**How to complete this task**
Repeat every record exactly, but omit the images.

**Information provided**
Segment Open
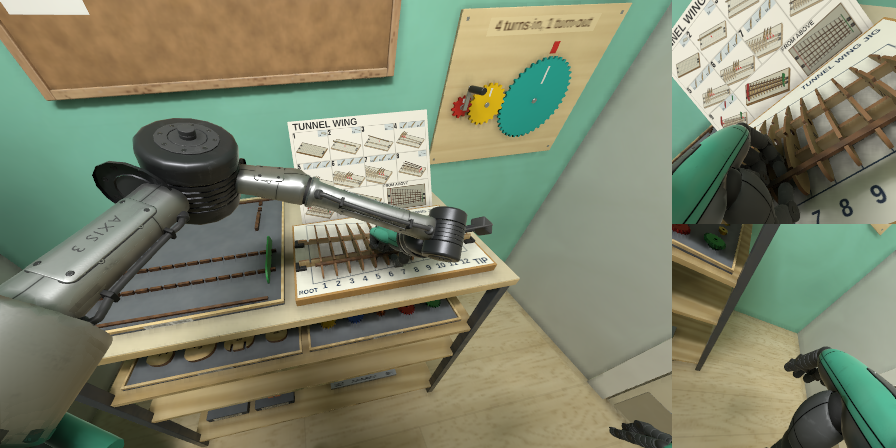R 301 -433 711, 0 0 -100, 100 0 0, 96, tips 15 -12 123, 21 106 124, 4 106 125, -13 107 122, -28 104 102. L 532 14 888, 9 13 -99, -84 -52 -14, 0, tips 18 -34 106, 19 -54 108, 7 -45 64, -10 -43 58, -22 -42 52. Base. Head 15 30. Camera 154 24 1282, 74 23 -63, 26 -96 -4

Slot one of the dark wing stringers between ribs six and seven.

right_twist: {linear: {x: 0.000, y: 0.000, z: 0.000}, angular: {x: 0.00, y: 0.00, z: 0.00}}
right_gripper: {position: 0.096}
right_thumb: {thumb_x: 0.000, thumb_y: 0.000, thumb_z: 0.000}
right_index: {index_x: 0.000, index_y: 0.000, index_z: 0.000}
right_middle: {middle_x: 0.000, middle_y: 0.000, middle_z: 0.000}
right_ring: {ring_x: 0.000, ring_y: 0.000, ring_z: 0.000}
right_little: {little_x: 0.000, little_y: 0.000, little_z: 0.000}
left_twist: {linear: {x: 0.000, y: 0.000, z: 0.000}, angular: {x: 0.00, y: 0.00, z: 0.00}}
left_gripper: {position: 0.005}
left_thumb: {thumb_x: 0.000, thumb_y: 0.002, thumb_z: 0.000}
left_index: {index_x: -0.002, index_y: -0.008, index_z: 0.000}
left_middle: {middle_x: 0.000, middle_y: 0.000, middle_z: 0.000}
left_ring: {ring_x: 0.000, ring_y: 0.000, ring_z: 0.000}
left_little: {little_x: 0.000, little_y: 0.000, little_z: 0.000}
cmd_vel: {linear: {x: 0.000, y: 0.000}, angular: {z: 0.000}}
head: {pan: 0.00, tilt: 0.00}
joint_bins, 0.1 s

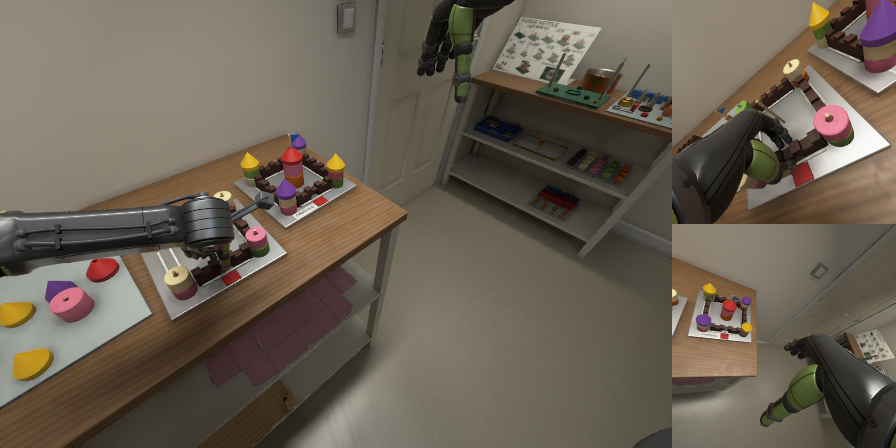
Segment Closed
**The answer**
R 301 -433 711, 0 0 -100, 100 0 0, 96, tips 15 -12 123, 21 106 124, 4 106 125, -13 107 122, -28 104 102. L 532 14 888, 9 13 -99, -84 -52 -14, 0, tips 18 -34 106, 19 -54 108, 7 -45 64, -10 -43 58, -22 -42 52. Base. Head 15 30. Camera 154 24 1282, 74 23 -63, 26 -96 -4

Slot one of the dark wing stringers between ribs six and seven.

right_twist: {linear: {x: 0.000, y: 0.000, z: 0.000}, angular: {x: 0.00, y: 0.00, z: 0.00}}
right_gripper: {position: 0.096}
right_thumb: {thumb_x: 0.000, thumb_y: 0.000, thumb_z: 0.000}
right_index: {index_x: 0.000, index_y: 0.000, index_z: 0.000}
right_middle: {middle_x: 0.000, middle_y: 0.000, middle_z: 0.000}
right_ring: {ring_x: 0.000, ring_y: 0.000, ring_z: 0.000}
right_little: {little_x: 0.000, little_y: 0.000, little_z: 0.000}
left_twist: {linear: {x: 0.000, y: 0.000, z: 0.000}, angular: {x: 0.00, y: 0.00, z: 0.00}}
left_gripper: {position: 0.005}
left_thumb: {thumb_x: 0.000, thumb_y: 0.002, thumb_z: 0.000}
left_index: {index_x: -0.002, index_y: -0.008, index_z: 0.000}
left_middle: {middle_x: 0.000, middle_y: 0.000, middle_z: 0.000}
left_ring: {ring_x: 0.000, ring_y: 0.000, ring_z: 0.000}
left_little: {little_x: 0.000, little_y: 0.000, little_z: 0.000}
cmd_vel: {linear: {x: 0.000, y: 0.000}, angular: {z: 0.000}}
head: {pan: 0.00, tilt: 0.00}
joint_bins, 0.1 s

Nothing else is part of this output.